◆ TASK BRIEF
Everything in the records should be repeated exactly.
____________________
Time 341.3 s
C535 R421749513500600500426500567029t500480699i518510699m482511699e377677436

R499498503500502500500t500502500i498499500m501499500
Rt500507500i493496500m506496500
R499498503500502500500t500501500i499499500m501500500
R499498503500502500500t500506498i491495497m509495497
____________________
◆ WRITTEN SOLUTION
Time 341.3 s
C535 R421749513500600500426500567029t500480699i518510699m482511699e377677436

R499498503500502500500t500502500i498499500m501499500
Rt500507500i493496500m506496500
R499498503500502500500t500501500i499499500m501500500
R499498503500502500500t500506498i491495497m509495497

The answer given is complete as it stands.